О свидетельствах святости, явлениях прелести и Матушке
Так вот оказался я в отдельно взятом монастыре, которым единовластно, как отдельно взятой страной, управляла игуменья Препедигна. И в этой отдельно взятой стране кого только не было: трудницы были, послушницы были, инокини и монахини были, священники всякие, архимандриты и даже один архиерей. Короче, всего у Матушки Препедигны было довольно, и все делалось так, как Матушке было угодно. Состоял у нее на службе также святой старец, которого она сама и назначила святым старцем, чтобы имелось, кому свидетельствовать ее необыкновенную святость должным образом. Он столь часто и столь многим говорил о Матушкиной святости, что никто уже не смел в этом сомневаться.
— Молитвенница она наша святая! — представлял ее старец Нил все новым и новым паломникам.
А игуменья Препедигна, стоя у него за спиной, выбрасывала в приветствии руку и возглашала: «Молиться, молиться и молиться!»
И сестер она учила тому же, назначая каждой свой час для молитв. Просто так, без ее разрешения, молиться было категорически запрещено: хочешь прочитать «Отче наш», испроси разрешение.
— Нечего тут творчеством заниматься, — говорила Матушка, — Бог этого не любит.
Так грозно она предупреждала, что любому становилось понятно: Господь противник всякого творчества и всего того, чего не любит Матушка. И было очевидно, что к Богу обращаться незачем, когда рядом есть она — всеми видимая, реальная Препедигна: одобряющая и наказывающая, научающая и обязующая, и чудеса, которые не иначе как прелесть, запрещающая. Не терпела Матушка чудес, и когда Иоанн Креститель постучался однажды в монастырские ворота, прогнала его.

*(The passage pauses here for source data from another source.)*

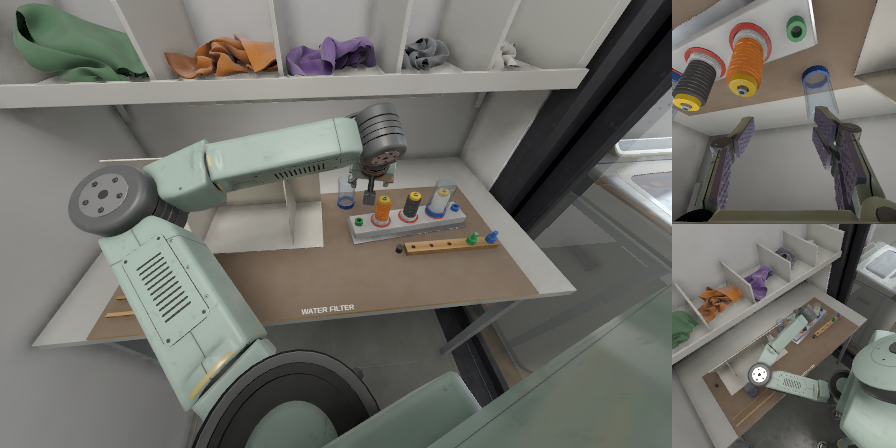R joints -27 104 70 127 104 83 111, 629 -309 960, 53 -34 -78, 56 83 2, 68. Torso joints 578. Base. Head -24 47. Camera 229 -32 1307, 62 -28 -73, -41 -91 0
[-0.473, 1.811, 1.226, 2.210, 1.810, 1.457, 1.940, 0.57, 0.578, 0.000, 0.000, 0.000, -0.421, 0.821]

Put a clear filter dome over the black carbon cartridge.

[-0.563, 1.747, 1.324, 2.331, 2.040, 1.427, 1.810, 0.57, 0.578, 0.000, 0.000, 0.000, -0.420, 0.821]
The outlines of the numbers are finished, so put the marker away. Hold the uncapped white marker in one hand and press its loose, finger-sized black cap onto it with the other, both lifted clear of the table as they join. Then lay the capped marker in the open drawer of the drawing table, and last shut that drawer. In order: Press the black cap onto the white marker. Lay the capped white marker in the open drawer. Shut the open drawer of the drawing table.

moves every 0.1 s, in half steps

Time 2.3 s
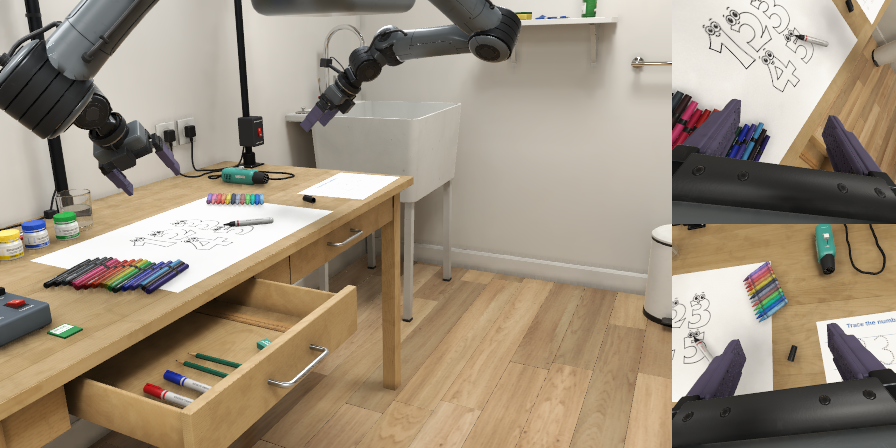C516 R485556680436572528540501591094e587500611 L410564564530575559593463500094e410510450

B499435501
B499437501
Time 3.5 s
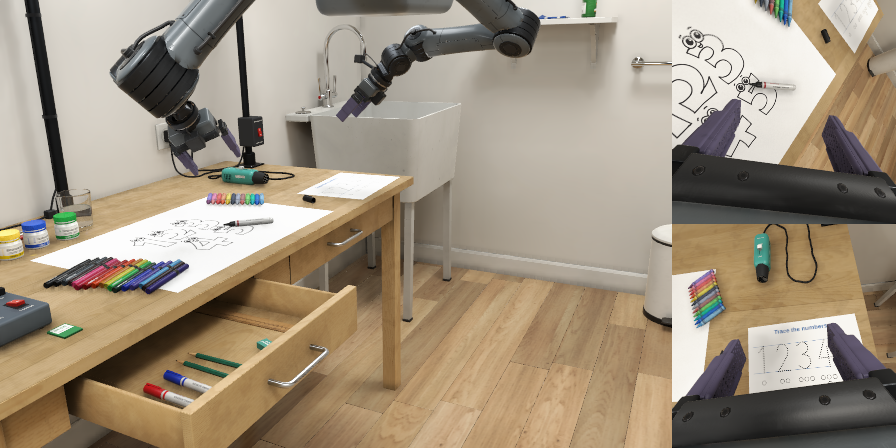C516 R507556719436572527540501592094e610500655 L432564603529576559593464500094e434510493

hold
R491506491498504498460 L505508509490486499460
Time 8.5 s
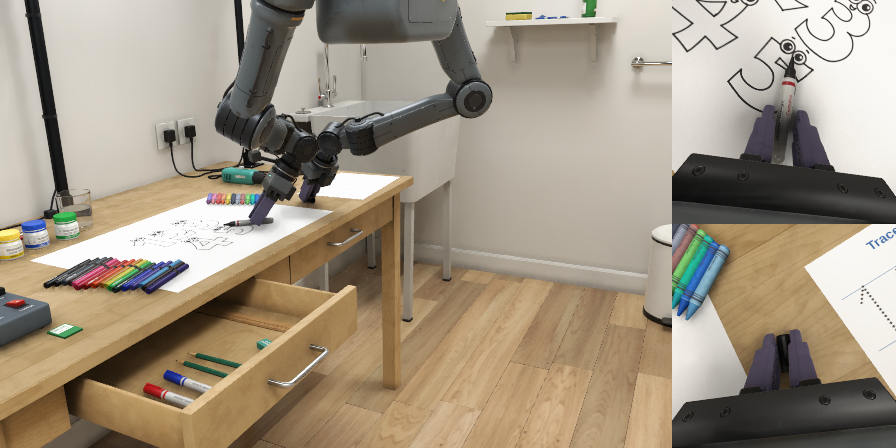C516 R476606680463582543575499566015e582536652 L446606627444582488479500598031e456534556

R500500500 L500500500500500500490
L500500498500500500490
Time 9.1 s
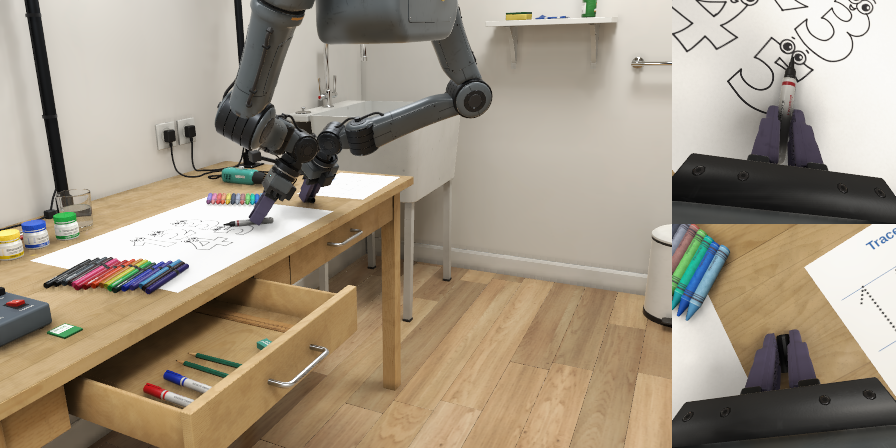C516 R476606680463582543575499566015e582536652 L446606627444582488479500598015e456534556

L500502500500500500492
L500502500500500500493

— Чего надо? — спросила она через переговорное устройство. — Чего беспокоишь? В полицию захотел?!!
— Открывай, Препедигна, это я, Иоанн Креститель! Пришел на праздник обретения своей главы.
— Прелесть ты, а не Иоанн Креститель! — задохнулась от возмущения молитвенница.
В тот же день из монастырской церкви исчезла древняя икона Обретение Главы Иоанна Предтечи.
ГЛАВА IV

Как Матушка пальцы загибала, Малик Джамал Синокрот готовился к отсечению воли, а я старался не отчаиваться.
А с каким воодушевлением, с каким восторгом я стремился в монастырь. Так только письмо спешит к адресату, так только поезд, если он не выбился из графика, летит через тьму к конечной станции. Да что говорить! То неодушевленные предметы, а здесь живой человек, жаждущий обретения и опыта.
— Но это же не мужской монастырь, — пытался урезонить меня Синокрот. — С нами там и разговаривать не станут.
— Станут, — отвечал я беззаботно. — Матушка Препедигна уже не только разговаривает по телефону, но и обещает взять на вечное проживание.
Не знал я еще тогда, насколько был прав Синокрот в своих сомнениях.
Сплошь и рядом случаются такие неразлучные друзья, как мы с Синокротом: толстый и тонкий, долговязый и коротышка, умный и глупый, серый и белый… В нашем случае все плюсы относились к Синокроту, что и определило его особенное положение при распределении обязанностей. Конечно, нам было позволено жить в монастыре. Но не просто так, а на определенных условиях.
— Во-первых, — сказала Матушка Препедигна, загибая большой палец на моей руке, — раздельно вы жить будете…
Матушка родилась когда-то за границей привычной русской речи и говорила иногда очень и очень странно.
— Семь раз отрежь, один раз отмерь, — говорила Препедигна, и все спешили согласиться с ней.